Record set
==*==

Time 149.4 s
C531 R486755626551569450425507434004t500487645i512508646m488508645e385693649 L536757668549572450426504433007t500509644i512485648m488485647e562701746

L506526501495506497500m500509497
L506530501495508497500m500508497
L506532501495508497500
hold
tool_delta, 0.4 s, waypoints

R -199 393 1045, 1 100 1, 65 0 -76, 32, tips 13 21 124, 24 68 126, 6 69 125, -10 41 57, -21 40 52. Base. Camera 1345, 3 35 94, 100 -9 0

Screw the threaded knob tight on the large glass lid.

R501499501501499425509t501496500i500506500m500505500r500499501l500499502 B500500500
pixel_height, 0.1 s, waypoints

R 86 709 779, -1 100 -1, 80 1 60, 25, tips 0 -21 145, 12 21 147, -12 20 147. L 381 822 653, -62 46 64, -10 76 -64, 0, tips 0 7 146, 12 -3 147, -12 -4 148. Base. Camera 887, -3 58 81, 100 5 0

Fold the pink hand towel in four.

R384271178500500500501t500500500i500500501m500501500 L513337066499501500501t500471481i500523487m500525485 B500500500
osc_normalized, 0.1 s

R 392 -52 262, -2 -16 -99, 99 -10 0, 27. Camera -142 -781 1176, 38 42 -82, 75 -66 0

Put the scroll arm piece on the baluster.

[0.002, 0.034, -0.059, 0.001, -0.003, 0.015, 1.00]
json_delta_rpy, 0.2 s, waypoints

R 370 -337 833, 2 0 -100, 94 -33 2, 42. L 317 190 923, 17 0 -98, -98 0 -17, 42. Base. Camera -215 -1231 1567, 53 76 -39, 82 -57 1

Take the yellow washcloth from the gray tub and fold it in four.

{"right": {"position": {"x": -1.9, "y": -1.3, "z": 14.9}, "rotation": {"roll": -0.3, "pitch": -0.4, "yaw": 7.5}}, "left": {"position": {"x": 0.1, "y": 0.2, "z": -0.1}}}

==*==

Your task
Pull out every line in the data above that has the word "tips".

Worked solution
R -199 393 1045, 1 100 1, 65 0 -76, 32, tips 13 21 124, 24 68 126, 6 69 125, -10 41 57, -21 40 52. Base. Camera 1345, 3 35 94, 100 -9 0
R 86 709 779, -1 100 -1, 80 1 60, 25, tips 0 -21 145, 12 21 147, -12 20 147. L 381 822 653, -62 46 64, -10 76 -64, 0, tips 0 7 146, 12 -3 147, -12 -4 148. Base. Camera 887, -3 58 81, 100 5 0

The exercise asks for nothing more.